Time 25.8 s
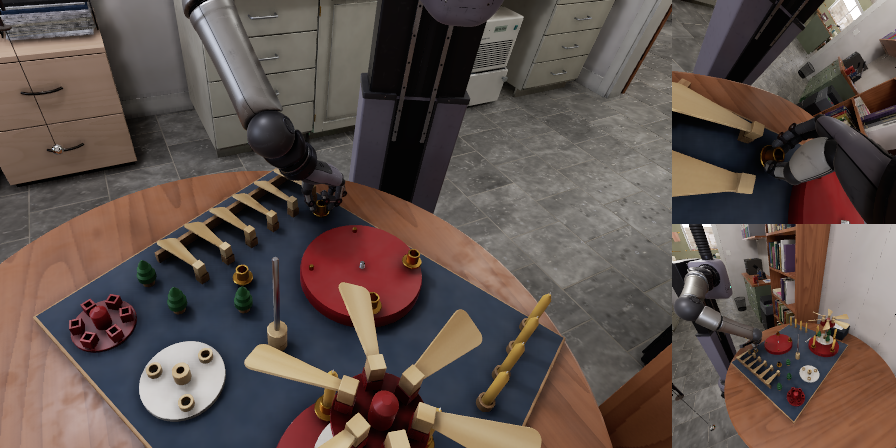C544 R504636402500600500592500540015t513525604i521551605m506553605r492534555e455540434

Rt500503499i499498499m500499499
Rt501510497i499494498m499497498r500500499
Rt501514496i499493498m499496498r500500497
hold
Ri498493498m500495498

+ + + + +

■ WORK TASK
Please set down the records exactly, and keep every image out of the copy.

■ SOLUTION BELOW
Time 25.8 s
C544 R504636402500600500592500540015t513525604i521551605m506553605r492534555e455540434

Rt500503499i499498499m500499499
Rt501510497i499494498m499497498r500500499
Rt501514496i499493498m499496498r500500497
hold
Ri498493498m500495498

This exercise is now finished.